Le commissaire européen Pierre Moscovici a prévenu jeudi qu'il pourrait ne pas y avoir d'accord début décembre entre les pays membres de l'UE sur la taxation des géants du numérique, estimant que « nous risquons d'être un tout petit peu courts ».

« Sur la taxation sur le digital, je pense que nous ne sommes pas loin d'un accord, (mais) que nous risquons d'être un tout petit peu courts », a reconnu le commissaire lors d'une audition devant la Commission des Affaires européennes à l'Assemblée nationale. « Je suis lucide et j'observe que l'atteinte d'un consensus n'est pas simple » d'ici la réunion des ministres des Finances de l'UE le 4 décembre prochain, date cruciale pour l'approbation de cette taxe sur le chiffre d'affaires des géants du numérique, a-t-il admis.

Face aux députés, Pierre Moscovici a évoqué deux scénarios qui pourraient conduire à l'échec de la directive proposée par la Commission européenne et soutenue avec force par le gouvernement français, mais qui se heurte aux réserves des autorités allemandes qui n'ont toujours pas dit publiquement si elles soutenaient ou pas cette taxe. L'absence d'un accord franco-allemand constitue d'ailleurs le premier scénario présenté par le commissaire européen. « Ce serait tout à fait regrettable parce que cette taxe est de l'intérêt général », a-t-il expliqué.

Paris pousse, Berlin freine

« Je souhaite vraiment que les discussions vraiment intensives entre Bruno Le Maire (et son homologue allemand) Olaf Scholz, et entre la chancelière (Angela Merkel) et le président Macron aboutissent à un accord », a-t-il affirmé. Il a toutefois reconnu que même si Paris et Berlin se mettent d'accord, cela pourrait s'avérer insuffisant, son deuxième scénario étant le rejet déjà annoncé par trois pays (Irlande, Danemark et Suède).
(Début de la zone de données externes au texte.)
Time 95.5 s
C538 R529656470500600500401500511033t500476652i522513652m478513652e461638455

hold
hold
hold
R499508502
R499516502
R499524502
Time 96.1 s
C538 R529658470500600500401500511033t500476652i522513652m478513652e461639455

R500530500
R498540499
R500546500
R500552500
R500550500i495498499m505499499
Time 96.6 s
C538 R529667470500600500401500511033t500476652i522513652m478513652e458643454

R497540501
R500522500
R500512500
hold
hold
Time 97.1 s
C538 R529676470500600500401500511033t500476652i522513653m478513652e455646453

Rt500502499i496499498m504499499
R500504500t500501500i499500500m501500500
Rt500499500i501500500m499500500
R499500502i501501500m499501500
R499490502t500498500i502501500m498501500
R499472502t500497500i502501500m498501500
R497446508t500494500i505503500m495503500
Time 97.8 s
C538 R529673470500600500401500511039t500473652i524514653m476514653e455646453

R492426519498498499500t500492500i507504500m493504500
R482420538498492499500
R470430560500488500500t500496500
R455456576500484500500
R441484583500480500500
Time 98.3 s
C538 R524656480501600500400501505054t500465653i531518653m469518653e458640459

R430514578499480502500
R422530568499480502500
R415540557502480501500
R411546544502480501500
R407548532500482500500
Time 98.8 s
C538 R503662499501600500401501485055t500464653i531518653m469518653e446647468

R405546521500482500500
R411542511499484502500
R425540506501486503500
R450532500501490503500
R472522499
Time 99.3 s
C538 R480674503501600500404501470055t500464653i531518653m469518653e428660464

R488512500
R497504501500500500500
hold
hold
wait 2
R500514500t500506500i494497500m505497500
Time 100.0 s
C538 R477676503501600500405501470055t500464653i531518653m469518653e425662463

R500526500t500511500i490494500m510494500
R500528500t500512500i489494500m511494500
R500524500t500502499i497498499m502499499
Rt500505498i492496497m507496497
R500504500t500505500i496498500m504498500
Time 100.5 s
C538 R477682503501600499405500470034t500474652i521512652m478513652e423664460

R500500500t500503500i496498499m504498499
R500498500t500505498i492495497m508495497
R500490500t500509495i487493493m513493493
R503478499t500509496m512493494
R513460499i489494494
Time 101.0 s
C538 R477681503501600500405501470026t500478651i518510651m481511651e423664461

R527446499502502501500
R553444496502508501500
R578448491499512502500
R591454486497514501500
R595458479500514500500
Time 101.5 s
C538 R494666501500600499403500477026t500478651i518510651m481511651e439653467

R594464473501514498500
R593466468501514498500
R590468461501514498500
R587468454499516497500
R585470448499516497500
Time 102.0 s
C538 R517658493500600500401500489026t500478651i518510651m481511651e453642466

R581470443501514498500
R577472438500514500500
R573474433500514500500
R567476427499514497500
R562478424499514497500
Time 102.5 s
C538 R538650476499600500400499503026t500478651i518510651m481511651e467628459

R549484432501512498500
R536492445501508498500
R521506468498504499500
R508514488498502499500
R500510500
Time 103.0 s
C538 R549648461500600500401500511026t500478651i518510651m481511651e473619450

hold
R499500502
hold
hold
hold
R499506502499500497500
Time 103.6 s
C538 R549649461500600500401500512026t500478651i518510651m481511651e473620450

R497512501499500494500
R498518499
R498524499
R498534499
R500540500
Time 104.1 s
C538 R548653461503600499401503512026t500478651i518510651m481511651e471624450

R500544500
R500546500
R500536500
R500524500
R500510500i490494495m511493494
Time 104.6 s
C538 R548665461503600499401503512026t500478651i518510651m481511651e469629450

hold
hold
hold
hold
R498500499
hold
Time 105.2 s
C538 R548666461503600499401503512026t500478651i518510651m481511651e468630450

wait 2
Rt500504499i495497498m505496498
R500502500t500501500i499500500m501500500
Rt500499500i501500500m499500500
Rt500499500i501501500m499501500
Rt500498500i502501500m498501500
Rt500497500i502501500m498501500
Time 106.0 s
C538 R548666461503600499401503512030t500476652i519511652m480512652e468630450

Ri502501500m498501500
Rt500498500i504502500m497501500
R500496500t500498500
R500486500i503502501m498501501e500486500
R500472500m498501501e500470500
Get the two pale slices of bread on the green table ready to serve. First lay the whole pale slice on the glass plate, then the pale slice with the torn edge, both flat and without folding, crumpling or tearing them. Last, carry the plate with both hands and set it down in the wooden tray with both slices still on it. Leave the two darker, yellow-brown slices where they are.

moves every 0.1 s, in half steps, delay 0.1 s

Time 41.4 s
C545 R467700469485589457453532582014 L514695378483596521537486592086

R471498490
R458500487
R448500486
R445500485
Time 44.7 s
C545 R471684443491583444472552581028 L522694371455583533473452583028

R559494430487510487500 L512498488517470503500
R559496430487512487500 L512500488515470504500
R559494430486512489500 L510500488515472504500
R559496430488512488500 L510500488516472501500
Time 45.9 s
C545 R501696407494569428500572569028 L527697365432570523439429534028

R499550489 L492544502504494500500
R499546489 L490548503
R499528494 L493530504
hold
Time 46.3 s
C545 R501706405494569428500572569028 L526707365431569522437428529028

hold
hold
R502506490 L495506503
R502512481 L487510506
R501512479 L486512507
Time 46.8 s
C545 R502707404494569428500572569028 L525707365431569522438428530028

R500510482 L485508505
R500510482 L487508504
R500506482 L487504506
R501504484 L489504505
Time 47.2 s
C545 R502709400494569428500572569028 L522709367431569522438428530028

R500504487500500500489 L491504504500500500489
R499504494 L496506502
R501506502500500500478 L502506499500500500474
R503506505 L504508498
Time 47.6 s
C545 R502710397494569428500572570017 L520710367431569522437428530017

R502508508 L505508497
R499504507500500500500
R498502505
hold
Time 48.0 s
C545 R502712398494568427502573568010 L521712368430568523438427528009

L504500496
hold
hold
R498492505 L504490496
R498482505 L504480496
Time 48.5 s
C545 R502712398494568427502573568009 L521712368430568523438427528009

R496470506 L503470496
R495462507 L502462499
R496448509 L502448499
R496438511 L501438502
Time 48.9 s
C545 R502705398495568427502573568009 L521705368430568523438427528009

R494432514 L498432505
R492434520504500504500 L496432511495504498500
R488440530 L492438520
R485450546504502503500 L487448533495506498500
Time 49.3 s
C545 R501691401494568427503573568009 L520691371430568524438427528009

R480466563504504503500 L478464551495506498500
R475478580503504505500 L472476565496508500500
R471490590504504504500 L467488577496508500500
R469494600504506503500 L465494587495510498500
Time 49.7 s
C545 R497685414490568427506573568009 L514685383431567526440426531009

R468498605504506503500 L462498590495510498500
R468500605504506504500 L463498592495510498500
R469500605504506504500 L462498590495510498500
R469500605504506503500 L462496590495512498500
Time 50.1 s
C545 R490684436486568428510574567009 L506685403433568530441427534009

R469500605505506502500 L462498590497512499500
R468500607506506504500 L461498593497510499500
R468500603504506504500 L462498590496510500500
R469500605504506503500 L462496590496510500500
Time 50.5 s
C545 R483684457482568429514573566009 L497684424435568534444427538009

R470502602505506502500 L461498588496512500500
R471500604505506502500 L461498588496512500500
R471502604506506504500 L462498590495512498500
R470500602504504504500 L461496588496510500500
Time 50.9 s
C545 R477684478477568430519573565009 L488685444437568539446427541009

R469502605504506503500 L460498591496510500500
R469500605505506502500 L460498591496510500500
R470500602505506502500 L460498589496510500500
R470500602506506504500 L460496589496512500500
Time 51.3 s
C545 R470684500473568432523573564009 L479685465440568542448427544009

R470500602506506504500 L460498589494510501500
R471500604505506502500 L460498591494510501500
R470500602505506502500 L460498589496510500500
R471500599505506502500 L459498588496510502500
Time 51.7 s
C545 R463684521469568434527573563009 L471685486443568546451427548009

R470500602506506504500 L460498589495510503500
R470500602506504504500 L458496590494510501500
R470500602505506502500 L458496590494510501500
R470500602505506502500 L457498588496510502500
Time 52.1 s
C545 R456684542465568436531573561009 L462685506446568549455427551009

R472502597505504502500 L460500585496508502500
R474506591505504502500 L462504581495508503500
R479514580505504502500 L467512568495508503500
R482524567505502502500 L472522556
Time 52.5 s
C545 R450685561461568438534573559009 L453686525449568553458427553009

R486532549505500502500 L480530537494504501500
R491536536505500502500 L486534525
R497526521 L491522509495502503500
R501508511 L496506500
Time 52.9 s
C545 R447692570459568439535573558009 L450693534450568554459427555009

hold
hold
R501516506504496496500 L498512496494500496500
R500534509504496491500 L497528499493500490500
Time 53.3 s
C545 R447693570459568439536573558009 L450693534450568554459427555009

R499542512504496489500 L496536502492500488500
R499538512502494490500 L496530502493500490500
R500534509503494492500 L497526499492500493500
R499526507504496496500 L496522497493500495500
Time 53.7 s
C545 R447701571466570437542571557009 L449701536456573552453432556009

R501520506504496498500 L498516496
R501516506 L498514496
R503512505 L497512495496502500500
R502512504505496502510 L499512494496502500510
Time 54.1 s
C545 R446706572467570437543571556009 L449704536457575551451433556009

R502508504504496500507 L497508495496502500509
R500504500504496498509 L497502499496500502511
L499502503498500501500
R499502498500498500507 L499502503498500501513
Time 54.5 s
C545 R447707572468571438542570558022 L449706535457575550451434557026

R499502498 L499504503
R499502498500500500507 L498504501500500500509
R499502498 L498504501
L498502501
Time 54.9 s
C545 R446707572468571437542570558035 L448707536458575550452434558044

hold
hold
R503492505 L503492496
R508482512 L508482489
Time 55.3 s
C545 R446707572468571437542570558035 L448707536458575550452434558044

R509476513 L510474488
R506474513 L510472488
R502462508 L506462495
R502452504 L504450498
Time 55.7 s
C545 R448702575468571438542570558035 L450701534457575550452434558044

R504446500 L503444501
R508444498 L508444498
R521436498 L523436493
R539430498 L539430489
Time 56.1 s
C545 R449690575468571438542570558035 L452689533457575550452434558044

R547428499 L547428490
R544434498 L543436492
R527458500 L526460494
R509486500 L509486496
Or, cette taxe doit être approuvée à l'unanimité par les 28 membres de l'UE. « On risque d'être trop court (...) parce c'est un peu compliqué pour eux d'approuver cela. », a-t-il expliqué. « Mais je souhaite aller le plus loin possible le 4 décembre et qu'on ne termine pas cette année sans des avancées décisives en matière de taxation du numérique », a-t-il ajouté.

Face à cette situation, Pierre Moscovici a annoncé son intention de présenter une mesure en début d'année prochaine pour que les principales décisions sur la fiscalité ne soient plus prises à l'unanimité par les pays membres, mais avec une majorité qualifiée. « Tant que l'on sera à l'unanimité, nous allons rester bloqués sur ces sujets-là », a-t-il reconnu, l'opposition d'un seul pays pouvant empêcher l'approbation de mesures fiscales. « C'est pourquoi je proposerai le passage du vote à la majorité qualifiée sur certains aspects de la fiscalité en début d'année prochaine », a-t-il affirmé, rappelant qu'il s'agissait d'un engagement pris par le président de la Commission européenne, Jean-Claude Juncker, lors de son discours sur l'état de l'Union début septembre.

Pour convaincre les pays réticents à la taxe sur les géants du numérique, l'Allemagne en tête, Paris avait déjà accepté il y a quelques semaines de repousser à 2020 une entrée en vigueur de cette taxation portant sur les recettes (et non sur les bénéfices comme en général) générées par l'exploitation d'activités numériques. Berlin veut d'abord attendre la fin des travaux de l'OCDE sur le sujet, prévue pour l'été 2020.